Rogel Samuel
 
            Um sábado em que nada há que dizer, senão esperar. Dia de luz azul, de muita luz azul. Cuja madrugada, de ares limpos, lembra uns versos de Drummond: "Aurora, / entretanto eu te diviso, ainda tímida, /  inexperiente das luzes que vais ascender /  e dos bens que repartirás com todos os homens." Será um tempo em que, tudo o que se disser, será pouco. Onde "o triste mundo fascista se decompõe ao contato de teus dedos, /  teus dedos frios, que ainda se não modelaram / mas que avançam na escuridão como um sinal verde e peremptório." E onde se conclui que "havemos de amanhecer."
Quando se quer ser tolo, acreditamos na esperança, naquilo que Ernst BIoch chamava de "O Homem Como Possibilidade" : "A realidade não é uma grandeza fixa. O mundo não está acabado. É possível enfrentá-lo de outra maneira, e não simplesmente murmurando, ou ainda omitindo-se, servindo-se do oportunismo, instalando-se no quietismo. Tomar as coisas como são, não é uma fórmula empiricamente exata. Não é positivismo. É uma fórmula de vilania, de covardia, de mesquinharia. O que são as coisas - esses momentos num processo que chamamos fatos? Estão fluindo. Foram feitos e por isso mesmo são suscetíveis de serem modificados. Persiste sempre a possibilidade de alteração. Isso pressupõe o domínio do acaso. Que haja espaço para a contingência - até à indeterminação física, até a indeterminação histórica, que é tanto mais importante."
 
Um sábado em que é hora de reler Castro Alves:
 
Oh!
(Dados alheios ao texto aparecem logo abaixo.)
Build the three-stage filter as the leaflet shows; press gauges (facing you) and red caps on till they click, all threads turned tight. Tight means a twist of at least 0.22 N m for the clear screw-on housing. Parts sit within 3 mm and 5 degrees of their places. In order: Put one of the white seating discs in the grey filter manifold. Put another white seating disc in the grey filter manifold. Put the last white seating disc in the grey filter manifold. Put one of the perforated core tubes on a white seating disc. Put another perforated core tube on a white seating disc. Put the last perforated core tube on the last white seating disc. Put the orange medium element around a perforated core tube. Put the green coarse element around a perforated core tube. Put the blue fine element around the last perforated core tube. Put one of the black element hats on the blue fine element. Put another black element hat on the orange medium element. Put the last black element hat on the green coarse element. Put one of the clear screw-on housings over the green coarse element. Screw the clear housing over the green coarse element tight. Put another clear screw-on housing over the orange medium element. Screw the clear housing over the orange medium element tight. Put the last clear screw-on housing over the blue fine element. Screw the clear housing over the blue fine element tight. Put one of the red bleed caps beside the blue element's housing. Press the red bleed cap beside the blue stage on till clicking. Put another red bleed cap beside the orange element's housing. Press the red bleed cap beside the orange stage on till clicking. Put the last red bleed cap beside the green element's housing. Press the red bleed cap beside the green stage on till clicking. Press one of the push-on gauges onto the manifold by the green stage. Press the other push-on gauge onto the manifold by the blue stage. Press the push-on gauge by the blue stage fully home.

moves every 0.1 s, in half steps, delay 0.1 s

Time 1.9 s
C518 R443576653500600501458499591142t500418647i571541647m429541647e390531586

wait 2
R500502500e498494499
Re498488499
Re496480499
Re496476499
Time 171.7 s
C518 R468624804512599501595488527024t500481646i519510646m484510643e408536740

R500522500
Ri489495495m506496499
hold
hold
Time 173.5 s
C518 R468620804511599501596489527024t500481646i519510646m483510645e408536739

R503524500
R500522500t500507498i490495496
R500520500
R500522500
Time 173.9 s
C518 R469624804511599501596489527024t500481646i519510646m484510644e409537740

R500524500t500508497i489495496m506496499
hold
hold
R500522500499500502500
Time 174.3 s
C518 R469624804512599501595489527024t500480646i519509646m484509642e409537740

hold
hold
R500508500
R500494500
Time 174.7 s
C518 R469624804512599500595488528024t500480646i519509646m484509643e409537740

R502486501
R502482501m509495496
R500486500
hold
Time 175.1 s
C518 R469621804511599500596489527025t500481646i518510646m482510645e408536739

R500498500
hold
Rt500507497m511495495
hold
Eu quero viver, beber perfumes  
Na flor silvestre, que embalsama os ares;  
Ver minh'alma adejar pelo infinito,  
Qual branca vela n'amplidão dos mares.  
No seio da mulher há tanto aroma...  
Nos seus beijos de fogo há tanta vida...  
Árabe errante, vou dormir à tarde  
A sombra fresca da palmeira erguida

            Além de até citar, sem ironia, um certo texto tão conhecido:
"Artigo 3. - Constituem objetivos fundamentais da República Federativa do Brasil: 
  I. - construir uma sociedade livre, justa e solidária; 

  II. - garantir o desenvolvimento nacional; 
  III. - erradicar a pobreza e a marginalização e reduzir as desigualdades sociais e regionais; 
  IV. - promover o bem de todos, sem preconceitos de origem, raça, sexo, cor, idade e quaisquer outras formas de discriminação. "
Ah, que isto, esta crônica só de citação feita, vai acrescentar o que disse Bloch: "Deve-se mergulhar por sobre o horizonte. Naquela dimensão difícil da realidade, que não é nem o ser presente nem o ser em processo mas o ser que ainda não é. Na esfera do Novum, da mediação do agir, do receio e da esperança."

            Afinal, hoje é sábado. E há muito eu não escrevia no sábado, na “crônica da sábado”.
 
Branca vela errante, branca vela errante,
Como a noite é clara! como o céu é lindo!
Leva-me contigo pelo mar... Adiante!
Leva-me contigo até mais longe, a essa
Fímbria do horizonte onde te vais sumindo
E onde acaba o mar e de onde o céu começa...

São versos de Vicente de Carvalho. Eu gosto muito desses versos, dessa repetição que aponta o infinito, que indica o que é claro, o que é lindo, que convida a ir, a navegar adiante, até o longe, até onde acaba a linha do horizonte. Na realidade aquelas imagens se apóiam nas assonâncias e rimas de “ante” de “errante”, de “horizonte”, de “onde”. Tudo se faz na possibilidade, na aurora, na mudança. No futuro. Pois se não estivéssemos no tempo, se não houvesse tempo, nada haveria. Nós estamos no tempo, no processo do tempo, “de ser o que ainda não somos, na mediação do agir, do receio e da esperança”.